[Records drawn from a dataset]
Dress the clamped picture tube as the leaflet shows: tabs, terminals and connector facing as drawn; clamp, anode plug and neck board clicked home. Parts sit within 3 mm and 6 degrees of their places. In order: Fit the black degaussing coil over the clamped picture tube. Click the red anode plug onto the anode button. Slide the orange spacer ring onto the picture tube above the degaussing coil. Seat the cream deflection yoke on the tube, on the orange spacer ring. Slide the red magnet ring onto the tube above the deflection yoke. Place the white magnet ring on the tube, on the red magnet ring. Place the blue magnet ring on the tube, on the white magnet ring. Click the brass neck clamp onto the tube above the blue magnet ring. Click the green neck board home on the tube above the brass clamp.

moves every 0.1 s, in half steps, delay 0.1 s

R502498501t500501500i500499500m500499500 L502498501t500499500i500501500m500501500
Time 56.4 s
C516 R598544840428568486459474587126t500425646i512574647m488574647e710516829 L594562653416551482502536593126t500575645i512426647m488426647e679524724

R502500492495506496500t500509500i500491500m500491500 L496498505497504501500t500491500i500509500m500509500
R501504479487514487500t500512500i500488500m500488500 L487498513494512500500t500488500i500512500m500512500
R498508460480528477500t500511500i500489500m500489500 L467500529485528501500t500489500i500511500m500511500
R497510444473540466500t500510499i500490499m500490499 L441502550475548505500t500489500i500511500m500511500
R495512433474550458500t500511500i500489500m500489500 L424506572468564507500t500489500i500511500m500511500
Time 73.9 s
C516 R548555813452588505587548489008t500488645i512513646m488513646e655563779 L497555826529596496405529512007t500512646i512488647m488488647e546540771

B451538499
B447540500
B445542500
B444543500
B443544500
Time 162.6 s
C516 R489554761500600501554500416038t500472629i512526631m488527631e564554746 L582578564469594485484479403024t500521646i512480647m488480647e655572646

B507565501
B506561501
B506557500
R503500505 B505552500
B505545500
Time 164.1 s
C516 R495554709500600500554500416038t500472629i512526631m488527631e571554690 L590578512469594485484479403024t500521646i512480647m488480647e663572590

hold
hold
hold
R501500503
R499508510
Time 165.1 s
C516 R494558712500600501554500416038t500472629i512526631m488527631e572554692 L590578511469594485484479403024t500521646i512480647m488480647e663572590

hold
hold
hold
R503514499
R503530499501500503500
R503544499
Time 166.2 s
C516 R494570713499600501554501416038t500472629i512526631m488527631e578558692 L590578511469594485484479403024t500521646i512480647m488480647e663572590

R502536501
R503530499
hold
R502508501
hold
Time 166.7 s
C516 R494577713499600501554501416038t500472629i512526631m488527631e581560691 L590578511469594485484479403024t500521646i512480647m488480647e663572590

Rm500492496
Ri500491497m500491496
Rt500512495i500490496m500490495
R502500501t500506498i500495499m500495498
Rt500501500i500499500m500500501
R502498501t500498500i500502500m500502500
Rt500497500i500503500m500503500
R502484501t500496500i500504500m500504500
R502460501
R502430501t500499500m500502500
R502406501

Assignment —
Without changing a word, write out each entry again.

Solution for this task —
Dress the clamped picture tube as the leaflet shows: tabs, terminals and connector facing as drawn; clamp, anode plug and neck board clicked home. Parts sit within 3 mm and 6 degrees of their places. In order: Fit the black degaussing coil over the clamped picture tube. Click the red anode plug onto the anode button. Slide the orange spacer ring onto the picture tube above the degaussing coil. Seat the cream deflection yoke on the tube, on the orange spacer ring. Slide the red magnet ring onto the tube above the deflection yoke. Place the white magnet ring on the tube, on the red magnet ring. Place the blue magnet ring on the tube, on the white magnet ring. Click the brass neck clamp onto the tube above the blue magnet ring. Click the green neck board home on the tube above the brass clamp.

moves every 0.1 s, in half steps, delay 0.1 s

R502498501t500501500i500499500m500499500 L502498501t500499500i500501500m500501500
Time 56.4 s
C516 R598544840428568486459474587126t500425646i512574647m488574647e710516829 L594562653416551482502536593126t500575645i512426647m488426647e679524724

R502500492495506496500t500509500i500491500m500491500 L496498505497504501500t500491500i500509500m500509500
R501504479487514487500t500512500i500488500m500488500 L487498513494512500500t500488500i500512500m500512500
R498508460480528477500t500511500i500489500m500489500 L467500529485528501500t500489500i500511500m500511500
R497510444473540466500t500510499i500490499m500490499 L441502550475548505500t500489500i500511500m500511500
R495512433474550458500t500511500i500489500m500489500 L424506572468564507500t500489500i500511500m500511500
Time 73.9 s
C516 R548555813452588505587548489008t500488645i512513646m488513646e655563779 L497555826529596496405529512007t500512646i512488647m488488647e546540771

B451538499
B447540500
B445542500
B444543500
B443544500
Time 162.6 s
C516 R489554761500600501554500416038t500472629i512526631m488527631e564554746 L582578564469594485484479403024t500521646i512480647m488480647e655572646

B507565501
B506561501
B506557500
R503500505 B505552500
B505545500
Time 164.1 s
C516 R495554709500600500554500416038t500472629i512526631m488527631e571554690 L590578512469594485484479403024t500521646i512480647m488480647e663572590

hold
hold
hold
R501500503
R499508510
Time 165.1 s
C516 R494558712500600501554500416038t500472629i512526631m488527631e572554692 L590578511469594485484479403024t500521646i512480647m488480647e663572590

hold
hold
hold
R503514499
R503530499501500503500
R503544499
Time 166.2 s
C516 R494570713499600501554501416038t500472629i512526631m488527631e578558692 L590578511469594485484479403024t500521646i512480647m488480647e663572590

R502536501
R503530499
hold
R502508501
hold
Time 166.7 s
C516 R494577713499600501554501416038t500472629i512526631m488527631e581560691 L590578511469594485484479403024t500521646i512480647m488480647e663572590

Rm500492496
Ri500491497m500491496
Rt500512495i500490496m500490495
R502500501t500506498i500495499m500495498
Rt500501500i500499500m500500501
R502498501t500498500i500502500m500502500
Rt500497500i500503500m500503500
R502484501t500496500i500504500m500504500
R502460501
R502430501t500499500m500502500
R502406501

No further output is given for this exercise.